Alasan armor tersebut menarik adalah karena armor tersebut memiliki kaitan dengan salah satu Avengers, yaitu Tony Stark. Lalu, apa sebenarnya Godkiller Armor ini? apa hubungannya dengan sosok Tony Stark?

Desain Godkiller Armor

Supaya bisa lebih mudah dipahami, bentuk dari Godkiller Armor ini mirip dengan robot yang dimunculkan dalam film Pacific Rim dimana ada seorang Jaeger atau pilot di dalamnya. Hal ini juga berlaku untuk Godkiller Armor. Bentuknya hampir setinggi 25.000 kaki atau sekitar 7.8 km dan hanya bisa dikendarai oleh makhluk yang memang memiliki kaitan langsung dengan Aspirant.

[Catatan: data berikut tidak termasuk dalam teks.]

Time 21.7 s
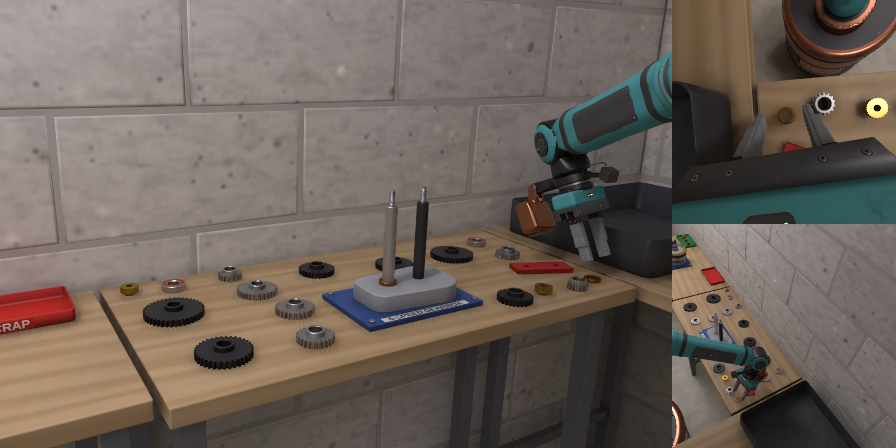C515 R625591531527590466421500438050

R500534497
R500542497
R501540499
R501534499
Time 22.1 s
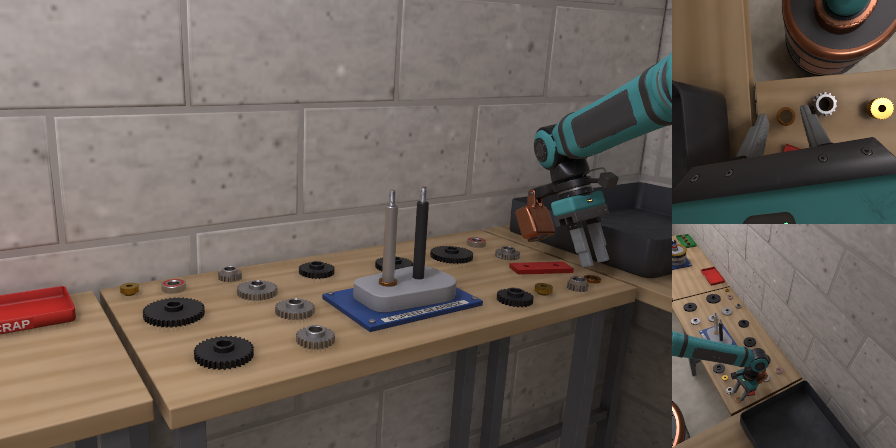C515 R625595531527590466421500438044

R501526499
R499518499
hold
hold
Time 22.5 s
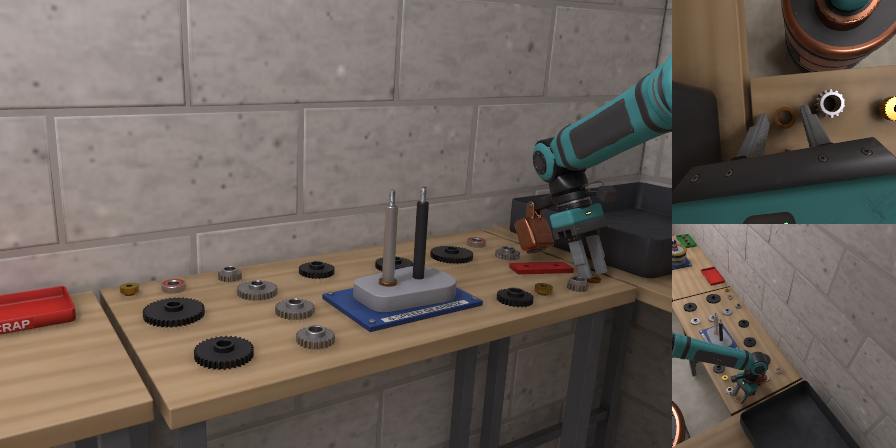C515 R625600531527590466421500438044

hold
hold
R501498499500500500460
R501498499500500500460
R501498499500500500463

Sebenarnya, dengan atau tanpa pilot, Godkiller Armor tetap sama-sama mengerikan dan juga dahsyat. Armor ini bisa menghancurkan sebuah planet tanpa harus susah payah mengeluarkan tenaga. Hanya dengan terbang dengan kecepatan tinggi dan menabrakan diri, maka planet tersebut akan hancur. Sampai saat ini, belum diketahui apakah memang Godkiller Armor ini memiliki senjata di dalam armornya. Jika tidak ada senjata, artinya para Aspirant tersebut menghabisi para Celestials dengan “tangan kosong” Godkiller Armor.

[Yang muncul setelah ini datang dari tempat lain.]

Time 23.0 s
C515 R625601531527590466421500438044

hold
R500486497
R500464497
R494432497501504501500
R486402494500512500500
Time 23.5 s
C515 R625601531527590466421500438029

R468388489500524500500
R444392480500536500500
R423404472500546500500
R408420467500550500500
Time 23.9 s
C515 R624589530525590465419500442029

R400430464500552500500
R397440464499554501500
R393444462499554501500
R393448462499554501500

Awal Kemunculan Godkiller Armor

Bermiliar-miliar tahun yang lalu, di jagat kosmik Marvel terjadi sebuah peperangan besar antara dua ras alien kuno yaitu Celestials dan Aspirant. Aspirant sendiri merupakan ras alien yang memuja The First Firmament, universe yang pertama kali muncul di jagat kosmik Marvel yang kemudian hidup. Dialah yang menciptakan Celestials dan juga Aspirant. Ketika Celestials ingin melakukan evolusi rasnya tanpa seizin dari First Armament, dia pun marah dan akhirnya perang besar dengan Aspirant pun tidak terhindarkan.

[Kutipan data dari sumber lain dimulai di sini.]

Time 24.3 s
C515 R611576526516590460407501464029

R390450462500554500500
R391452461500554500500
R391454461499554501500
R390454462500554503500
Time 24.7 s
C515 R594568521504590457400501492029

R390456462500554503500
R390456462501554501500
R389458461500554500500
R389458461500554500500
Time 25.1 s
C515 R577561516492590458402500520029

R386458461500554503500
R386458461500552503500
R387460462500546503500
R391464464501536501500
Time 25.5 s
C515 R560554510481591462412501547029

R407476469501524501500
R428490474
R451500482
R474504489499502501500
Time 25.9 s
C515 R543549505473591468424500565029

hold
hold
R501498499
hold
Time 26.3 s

Di puncak peperangan tersebut, ras Aspirant kemudian membuat sebuah senjata masif yang sangat luar biasa dahsyatnya yaitu Godkiller Armor. Armor ini bisa dibilang benar-benar ampuh untuk menghabisi para makhluk Celestials. Buktinya adalah makhluk Celestials sering disebut sebagai butiran bintang di angkasa. Dengan armor ini, “bintang” tersebut kini sudah tidak sebanyak dulu dan tinggal beberapa lagi.

Setelah perang Celestials War selesai, Godkiller Armor pun disembunyikan di Dyson sphere, sebuah lapisan yang ada di jagat kosmik Marvel. Sayangnya, para ras Aspirant tersebut kemudian harus terlibat dalam perang saudara. Hasilnya adalah hampir seluruh bagian Godkiller Armor digunakan untuk membangun berbagai senjata dan pertahanan mereka, kecuali bagian “jantung” atau inti dari Godkiller Armor. Dengan kondisi perang saudara yang berlangsung dan tanpa bantuan Godkiller, akhirnya Celestials pun bisa kembali bangkit dan menghancurkan Aspirant.